Purdue University researchers have identified a new compound that in preliminary testing has shown itself to be as effective as antibiotics approved by the Food and Drug Administration to treat life-threatening infections while also appearing to be less susceptible to bacterial resistance.
The compound, called F6, has been potent against antibiotic-resistant pathogens such as methicillin-resistant Staphylococcus aureus (MRSA), which is often found in hospitals and other health care settings, and vancomycin-resistant Staphylococcus aureus (VRSA), with vancomycin long considered a drug of last resort. The compound was tested against clinical isolates.
“This is very exciting,” said Herman Sintim, drug discovery professor in Purdue’s Department of Chemistry. “We are not the first to report of a new molecular entity that killed these drug-resistant pathogens. But what is unique about the compound that we found is that when we tried to generate resistance in the lab, we couldn’t.”
The results of the study were published Friday in the European Journal of Medicinal Chemistry (https://www.sciencedirect.com/science/article/pii/S0223523418305142)..
Antibiotic resistance is a growing public health crisis. The World Health Organization has deemed antibiotic resistance one of the three greatest threats to human health because bacteria are becoming increasingly resistant and too few treatments are being developed. The Centers for Disease Control and Prevention reports that at least 2 million people a year in the United States become infected with bacteria resistant to antibiotics and at least 23,000 people die a year as a result. Studies have estimated that drug-resistant infections could be responsible for 10 million deaths a year worldwide by 2050.
Pharmaceutical companies have been reluctant to invest in antibiotics because it typically costs millions of dollars to develop a drug and the probability of bacterial resistance is high.

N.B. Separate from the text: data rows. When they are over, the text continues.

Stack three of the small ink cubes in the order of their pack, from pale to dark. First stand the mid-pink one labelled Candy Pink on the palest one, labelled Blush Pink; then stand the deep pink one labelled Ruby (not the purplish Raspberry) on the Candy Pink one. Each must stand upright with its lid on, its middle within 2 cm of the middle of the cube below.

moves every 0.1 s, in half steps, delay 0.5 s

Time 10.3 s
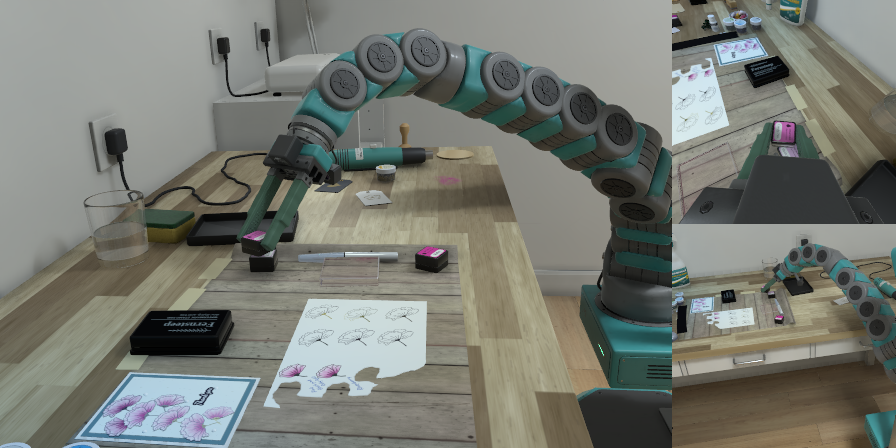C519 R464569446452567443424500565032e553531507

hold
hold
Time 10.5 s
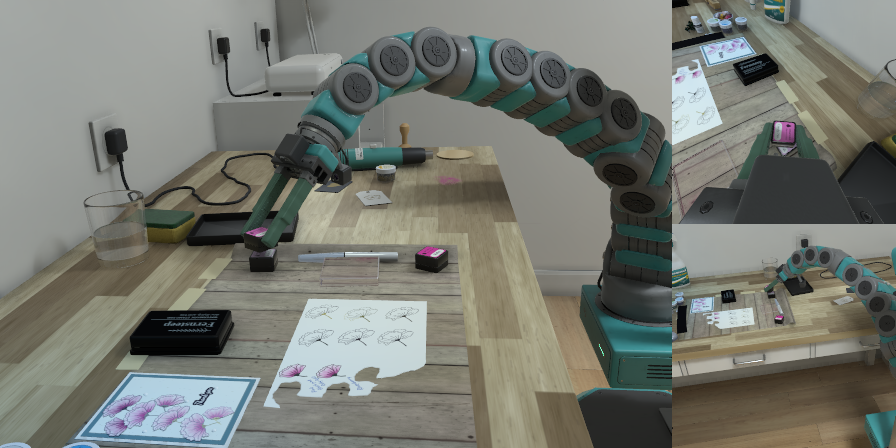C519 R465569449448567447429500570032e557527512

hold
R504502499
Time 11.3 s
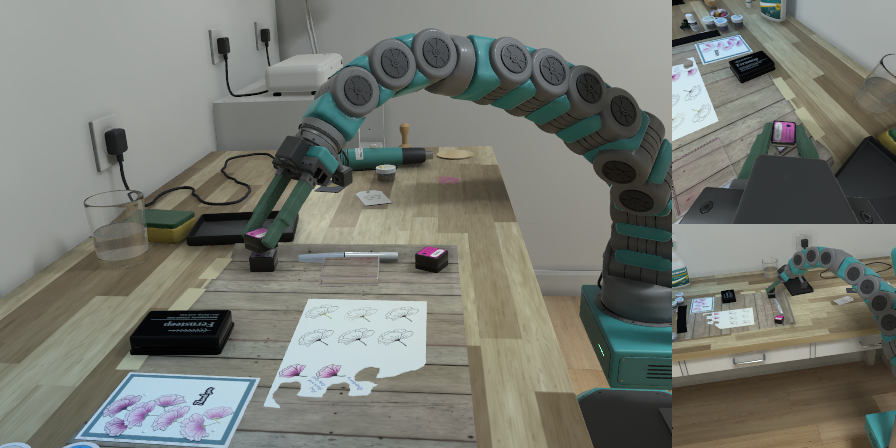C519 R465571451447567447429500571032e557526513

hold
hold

Purdue researchers identified F6 by screening a chemical library for compounds with antibacterial activity. They tried to force bacteria resistance on F6, performing experiments to evaluate the ability of MRSA USA400 to develop resistance to F6 in vitro.
“The idea is that if you keep adding increasing concentrations to bacteria and then you keep regrowing the bacteria, after so many cycles you are going to develop resistance,” Sintim said. “Scientists do this to figure out whether whatever they have created develops resistance quickly.”
The minimal inhibitory concentration, or MIC, remained unchanged for F6 over nine passages and doubled on the10th passage. It then remained unchanged up to the 14th passage during a two-week period. By comparison, the MIC of the antibiotic ciprofloxacin tripled after the eighth passage and continued to rapidly increase to more than 2,000-fold by the 14th passage.
“We are not saying there will never be resistance to the F6 molecule or analogs thereof. What we are saying is that here is a new molecule that works and when we try to force resistance we couldn’t generate resistance,” Sintim said.
F6, which is nontoxic to humans and other mammals, works against bacteria in a group known as Gram-positive, but not against those that are Gram-negative. F6 was effective against MRSA, VRSA, Enterococcus faecalis, which lives in the human gut, vancomycin-resistant Enterococcus (VRE) and Listeria monocytogenes, often associated with unpasteurized dairy products.
Testing on mice also indicated F6 was as effective as fusidic acid in treating a wound infected with MRSA, further confirming its potent antibacterial effect.
The Purdue researchers will now begin to make derivatives of F6 to see if they might be even more effective. They are working with the Purdue Office of Technology Commercialization to look for partners to help further develop this exciting new molecular entity.